To follow the exercises, it is recommended to have a piece of paper, pen, DrRacket IDE installed and the interpreter. To use the interpreter, download the above-mentioned file and store it in a directory where you want to create your own code. Then create a new Racket file starting as follows:

#lang racket (require "lambda-calculus.rkt")

$\lambda$-expressions are represented in the interpreter as S-expressions. It does not allow to use of any conventions regarding parenthesis. So you need to explicitly place them all. For instance, the $\lambda$-expression $\lambda xy.xy(\lambda ab.b)$ has to be represented as follows:

'(λ x : (λ y : ((x y) (λ a : (λ b : b)))))So we had to add the outermost parenthesis, expand the shortcuts $\lambda xy.$ to $\lambda x.(\lambda y.$, and put the parenthesis determining the order of the applications, i.e., as the application is left-associative, $xy(\lambda ab.b)$ is in fact $((x y) (\lambda ab.b))$. The symbol λ can be entered in DrRacket by pressing Ctrl+\. Instead of the dot symbol, the colon symbol is used.

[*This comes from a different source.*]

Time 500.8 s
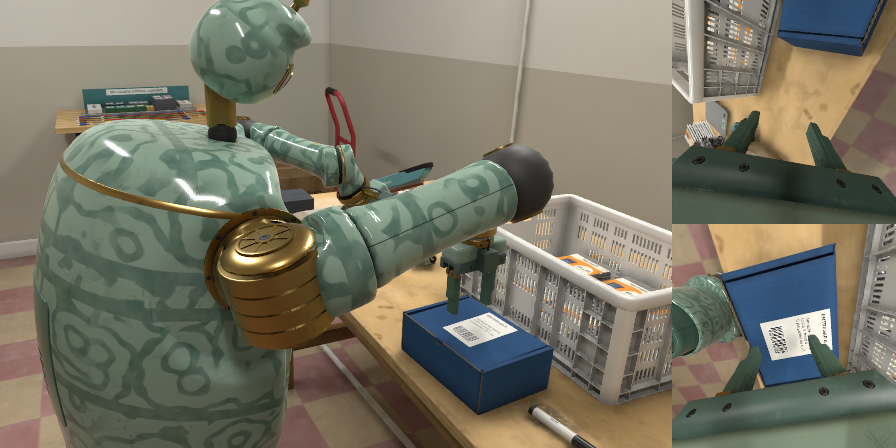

The module `lambda-calculus.rkt`

provides the following functions:

`(draw-expr expr)` | draws the syntax tree the given $\lambda$-expression `expr` ; redexes are colored in red |

`(substitute expr var val)` | substitutes `val` for the free occurrences of `var` in `expr` |

`(reduce expr)` | reduces `expr` by a one-step $\beta$-reduction in the normal order |

`(eval expr [info 'quiet])` | finds the normal form of `expr` ; if `info` is set to `'verbose` , displays all the steps; if `info` is `'tree` , then all the steps are drawn as trees |

**Exercise 1:** Draw the syntax tree of the $\lambda$-expression $(\lambda x.y(xx))(\lambda y.y(xx))$ and determine which variable occurrences are free and which are bound.

We will use the helper function `draw-expr`

. First create the correct representation as S-expression:

'((λ x : (y (x x))) (λ y : (y (x x))))Then evaluate the following function call:

(draw-expr '((λ x : (y (x x))) (λ y : (y (x x)))))It displays the following tree:

An occurrence of a variable $v$ is bound if it is in the syntax tree below the node $\lambda v$ and it free otherwise. So for our expression, the occurrences of $x$ in the left branch are bound and they are free in the right branch. The occurrence of $y$ in the left branch is free and bound in the right branch.

**Exercise 2:** Draw the syntax tree of the $\lambda$-expression $\lambda y.xy(\lambda ab.b)$ and determine which variable occurrences are free and which are bound.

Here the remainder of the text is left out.